ICC
OS2013
展示作品
《イデオジェネティック・マシン》
2011年
ノヴァ・ジャン


撮影:木奥恵三

キーボードのEnterキーを押すと,コミックのコマがひとつずつ順番に表示されます.各コマは,作家自身が描いた絵のデータベースから読み出されますが,カメラで撮影された鑑賞者の姿がその場でコミックタッチに変換され,主人公として登場するコマもあります.できあがったマンガはメールで送ることができ,鑑賞者はコマの流れを追いながら,空欄のふきだしにセリフを加え,自分だけの物語を構築していきます.
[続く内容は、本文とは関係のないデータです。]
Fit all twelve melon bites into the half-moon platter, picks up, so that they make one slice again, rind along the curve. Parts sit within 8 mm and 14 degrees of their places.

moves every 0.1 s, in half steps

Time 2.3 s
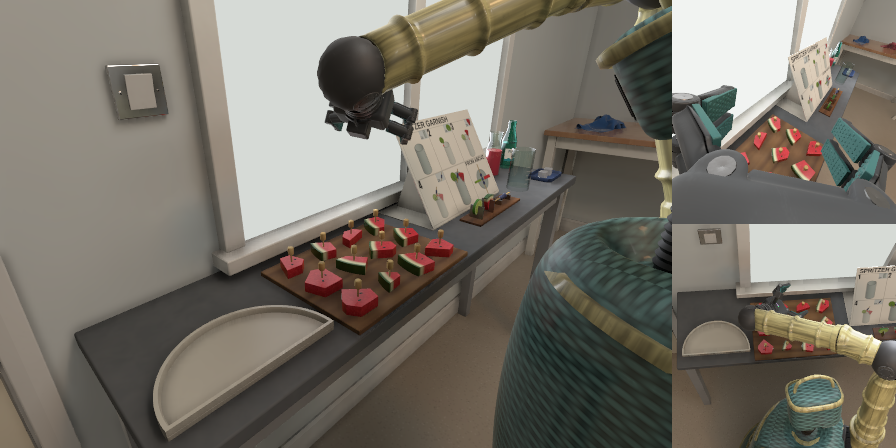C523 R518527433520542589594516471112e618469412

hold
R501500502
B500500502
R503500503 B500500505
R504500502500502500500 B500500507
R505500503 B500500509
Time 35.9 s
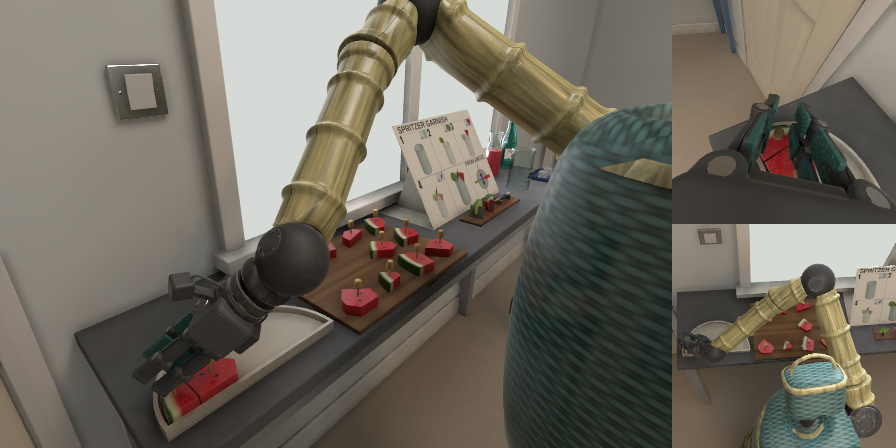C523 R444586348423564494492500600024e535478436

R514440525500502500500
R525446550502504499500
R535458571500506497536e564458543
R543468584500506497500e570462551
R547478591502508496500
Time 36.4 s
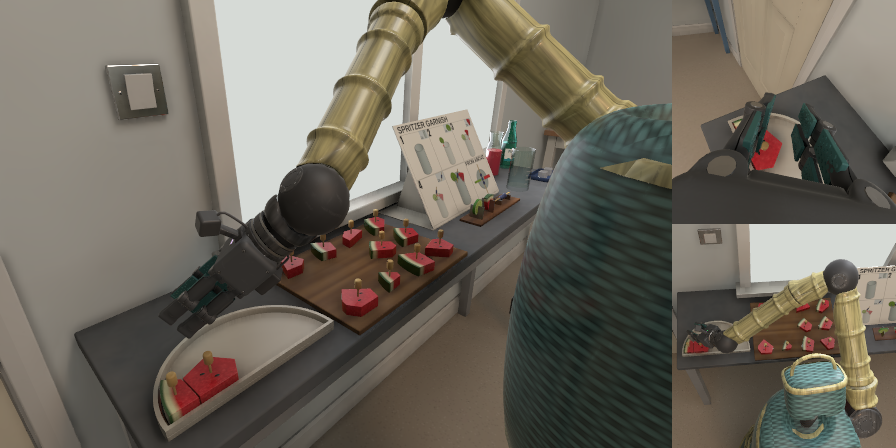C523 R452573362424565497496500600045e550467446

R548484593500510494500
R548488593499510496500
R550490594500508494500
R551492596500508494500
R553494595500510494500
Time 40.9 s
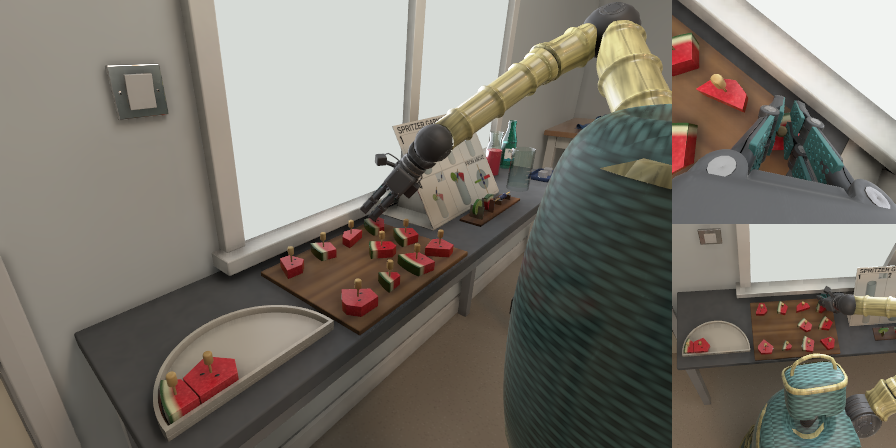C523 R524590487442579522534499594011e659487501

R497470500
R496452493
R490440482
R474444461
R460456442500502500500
タイトルに使われている「イデオジェネティック」は,言語表現を用いずに感覚やイメージだけで連ねられていく思考プロセスを指します.その言葉どおり,この作品でコミックが生成される過程では,言語がまったく介在しません.一見互いにつながりがないように思われる絵と,空のふきだしを伴って現われる鑑賞者自身の姿によってコミックができていく様子は,まるで私たちの意識の流れそのもののようにも感じられます.

そして,完成したコミックのコマとコマのあいだから文脈を想像し,ひとつの物語を見いだす行為は,私たちが頭のなかで,とりとめもないイメージの羅列から論理を抽出したり抽象化したりして,言語として表現することとそっくりであることにも気づくでしょう.
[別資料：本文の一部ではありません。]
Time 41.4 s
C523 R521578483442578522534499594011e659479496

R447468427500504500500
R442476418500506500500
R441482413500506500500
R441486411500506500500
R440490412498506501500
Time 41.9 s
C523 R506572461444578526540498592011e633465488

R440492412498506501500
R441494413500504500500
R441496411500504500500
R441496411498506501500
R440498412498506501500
この作品は,アイビーム・アート+テクノロジー・センターの支援により制作されました.
技術協力:ジェイク・ジェフリーズ

ノヴァ・ジャン プロフィール
1985年生まれ.身体やコミュニケーションに関する意識や無意識を抽出し表出させる,インタラクティヴなインスタレーションを展開.観客はマンガ,迷路,乗り物,コスチュームといった親しみやすい作品形態によって,その状況を楽しみながら作品へ参加するよう促される.作品ごとに様々な業種のコラボレーターとチームを組み制作を行なっている.

チャンネルICC


ポッドキャスト「チャンネルICC」にて,この出品作家のインタヴューをお楽しみいただけます.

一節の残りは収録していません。